Is this a known issue? I have a few long documents in my dataset and am seeing errors about too many tokens emanating from the call to OpenAI.
I have tried modifying the config to add a sentencizer component only to find that prodigy reports an error when the recipe tries to add its own sentencizer.
Command line:
dotenv run -- prodigy ner.llm.correct --segment XXXX llm.cfg XXX.jsonl
It is a known headache that OpenAI has strict token limits. Especially if you have a long prompt (which can be the result of adding a bunch of few-shot examples) it can add up.
One avenue that might aid you is to switch to a model backend that allows for longer token windows.

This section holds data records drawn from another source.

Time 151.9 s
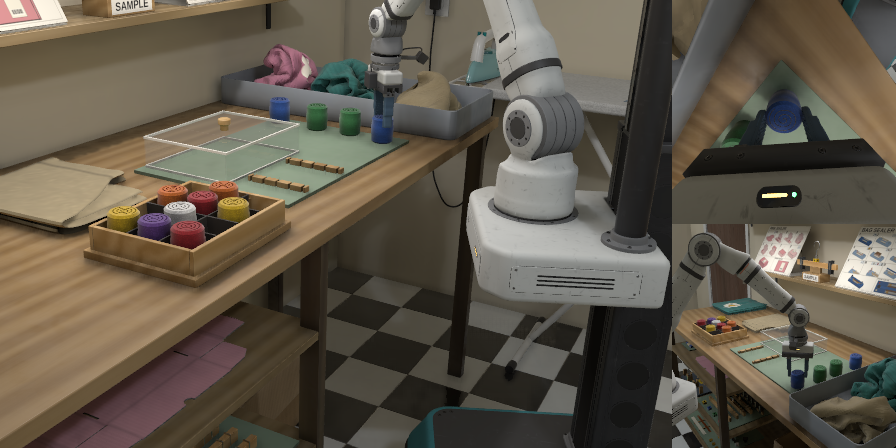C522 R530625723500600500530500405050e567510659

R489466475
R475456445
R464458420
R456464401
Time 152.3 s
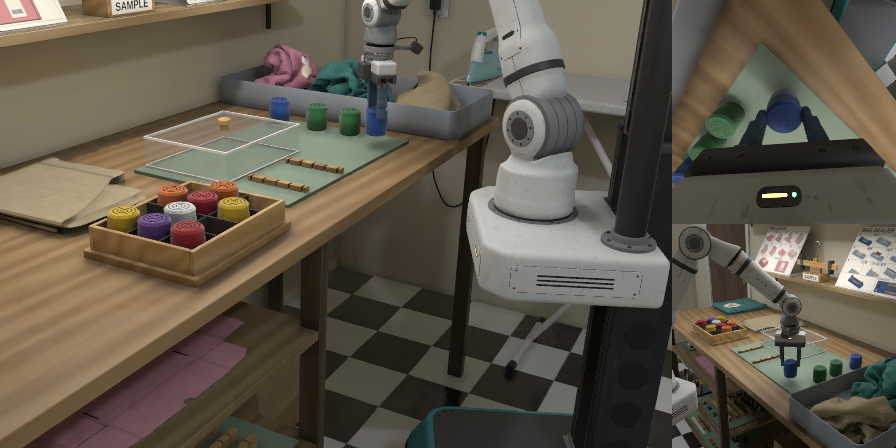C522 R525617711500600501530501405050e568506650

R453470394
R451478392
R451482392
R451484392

Thank you. I definitely get the token limitation which is why I was running the recipe with "--segment".
My core problem is really that the recipe in this version of prodigy doesn't actually split my documents into sentences when the "--segment" argument is provided or when I configure the pipeline to have a "sentencizer" ahead of the "llm" component. From looking at the recipe code, I can't really see why that's not happening.
I'm having no issues outside of prodigy making an LLM pipeline based on that config with sentencizer in place. This code does fine:
import spacy
nlp = spacy.load("ner-llm")
doc = nlp("... two sentences ...")
for s in doc.sents:
print(s.text)
for e in s.ents:
print(e.text, e.label_)
print()
Another reason why it is surprising is because, internally, the recipe does this:
if segment:
nlp.add_pipe("sentencizer")
stream.apply(split_sentences, nlp=nlp, stream=stream)
Is it possible to share your full config with a single example? That way I might be better able to reproduce what you are seeing.
One thing
We just released version 1.14.0, which comes with a new CLI parser. Just to rule out any CLI mishaps, could you upgrade Prodigy and see if the issue persists?
I did update to 1.14 and everything seems to be working fine. Not really sure what was going on. I think it is possible that I got fouled up by not clearing cache or something between a run where I didn't have --segment and one where I did. Thanks for taking a look.